5. The multi-view hyperspectral acquisition device according to claim 3, characterized in that: The specific operation steps of the camera pose parameter calibration module are as follows: Based on cross-view feature point matching pairs, the motion reconstruction structure technique is used to solve the camera intrinsic and extrinsic parameters of the hyperspectral imager at all views. The bundle adjustment method optimizes the camera intrinsic and extrinsic parameters of the hyperspectral imager at all viewing angles with the goal of minimizing the reprojection error of sparse point clouds. This yields the optimized camera intrinsic and extrinsic parameters of the hyperspectral imager at all viewing angles. Based on cross-view feature point matching pairs, incremental reconstruction technology calculates the camera pose of the hyperspectral imager at each viewpoint, and establishes a unified world coordinate system with the camera pose of the hyperspectral imager at the first acquisition viewpoint as the reference.

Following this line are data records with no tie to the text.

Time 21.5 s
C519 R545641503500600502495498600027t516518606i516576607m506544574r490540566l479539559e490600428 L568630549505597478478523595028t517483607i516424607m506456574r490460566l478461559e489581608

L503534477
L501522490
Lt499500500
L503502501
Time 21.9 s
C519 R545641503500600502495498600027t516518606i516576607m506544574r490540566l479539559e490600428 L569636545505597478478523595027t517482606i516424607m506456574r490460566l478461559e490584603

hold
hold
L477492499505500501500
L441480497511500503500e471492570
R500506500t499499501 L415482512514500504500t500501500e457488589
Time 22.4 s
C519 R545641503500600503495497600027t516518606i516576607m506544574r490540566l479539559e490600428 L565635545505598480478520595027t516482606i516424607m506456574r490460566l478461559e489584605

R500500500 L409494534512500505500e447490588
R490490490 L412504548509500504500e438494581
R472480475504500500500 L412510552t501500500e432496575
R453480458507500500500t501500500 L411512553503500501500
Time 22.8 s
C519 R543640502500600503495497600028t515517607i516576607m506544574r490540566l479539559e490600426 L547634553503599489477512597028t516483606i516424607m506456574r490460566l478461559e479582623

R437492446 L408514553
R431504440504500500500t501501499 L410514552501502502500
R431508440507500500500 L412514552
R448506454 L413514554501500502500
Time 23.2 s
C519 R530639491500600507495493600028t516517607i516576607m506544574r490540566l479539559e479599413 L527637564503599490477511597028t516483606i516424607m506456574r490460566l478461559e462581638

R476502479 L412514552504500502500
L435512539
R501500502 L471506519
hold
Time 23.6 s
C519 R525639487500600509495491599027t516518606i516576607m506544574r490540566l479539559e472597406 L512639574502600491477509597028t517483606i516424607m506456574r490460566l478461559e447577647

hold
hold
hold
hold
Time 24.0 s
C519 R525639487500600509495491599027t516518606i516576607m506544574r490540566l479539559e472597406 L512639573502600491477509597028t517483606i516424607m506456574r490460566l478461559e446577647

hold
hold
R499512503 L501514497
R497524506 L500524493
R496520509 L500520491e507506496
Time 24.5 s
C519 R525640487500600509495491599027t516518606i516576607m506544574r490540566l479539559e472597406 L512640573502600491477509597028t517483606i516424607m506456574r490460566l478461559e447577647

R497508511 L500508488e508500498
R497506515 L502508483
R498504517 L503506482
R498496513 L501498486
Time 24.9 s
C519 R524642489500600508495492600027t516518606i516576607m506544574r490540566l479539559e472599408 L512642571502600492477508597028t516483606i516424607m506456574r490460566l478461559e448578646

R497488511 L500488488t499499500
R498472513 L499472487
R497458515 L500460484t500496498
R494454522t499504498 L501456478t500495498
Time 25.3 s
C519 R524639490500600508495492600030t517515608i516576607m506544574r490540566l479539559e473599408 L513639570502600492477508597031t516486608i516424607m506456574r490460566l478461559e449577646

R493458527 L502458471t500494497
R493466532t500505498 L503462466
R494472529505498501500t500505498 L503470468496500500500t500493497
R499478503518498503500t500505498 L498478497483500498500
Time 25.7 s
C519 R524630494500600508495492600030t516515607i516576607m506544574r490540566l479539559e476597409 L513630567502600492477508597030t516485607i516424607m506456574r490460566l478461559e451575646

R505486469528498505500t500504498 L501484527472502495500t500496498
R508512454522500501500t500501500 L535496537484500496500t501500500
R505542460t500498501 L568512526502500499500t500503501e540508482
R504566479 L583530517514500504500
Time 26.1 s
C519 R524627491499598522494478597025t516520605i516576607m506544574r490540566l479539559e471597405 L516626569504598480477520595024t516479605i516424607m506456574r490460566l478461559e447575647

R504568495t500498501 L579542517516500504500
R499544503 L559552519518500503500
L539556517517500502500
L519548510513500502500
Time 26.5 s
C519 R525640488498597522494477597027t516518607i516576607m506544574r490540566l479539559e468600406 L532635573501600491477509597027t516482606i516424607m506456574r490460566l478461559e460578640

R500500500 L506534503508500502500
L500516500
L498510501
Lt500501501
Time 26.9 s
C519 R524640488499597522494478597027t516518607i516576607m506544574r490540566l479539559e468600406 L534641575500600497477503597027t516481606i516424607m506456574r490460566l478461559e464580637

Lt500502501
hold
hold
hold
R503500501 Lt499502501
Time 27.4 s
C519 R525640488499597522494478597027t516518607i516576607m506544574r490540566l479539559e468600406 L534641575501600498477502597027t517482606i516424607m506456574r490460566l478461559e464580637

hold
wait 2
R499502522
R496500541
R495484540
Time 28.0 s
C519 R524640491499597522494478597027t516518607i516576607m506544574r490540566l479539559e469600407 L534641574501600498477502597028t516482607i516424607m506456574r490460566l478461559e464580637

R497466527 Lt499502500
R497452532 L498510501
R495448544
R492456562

6. The multi-view hyperspectral acquisition device according to claim 3, characterized in that: The specific operation steps of the dense matching module are as follows: A multi-view stereo vision algorithm is used to perform pixel-level matching of each spectral reflectance image, and the depth value of each pixel in each spectral reflectance image is estimated using the triangulation principle, outputting a depth map corresponding to each viewpoint.
7. The multi-view hyperspectral acquisition device according to claim 3, characterized in that: The specific operation of the multi-view point cloud stitching module is as follows: Based on the camera extrinsic parameters and depth maps of each viewpoint, the spectral reflectance images of each viewpoint are back-projected onto a unified world coordinate system to generate an initial multi-view 3D hyperspectral point cloud. The initial multi-view 3D hyperspectral point cloud is identified and aggregated based on a graph clustering algorithm. For each aggregated point cluster, a feature point cloud is generated by average weighted fusion to obtain hyperspectral point cloud data.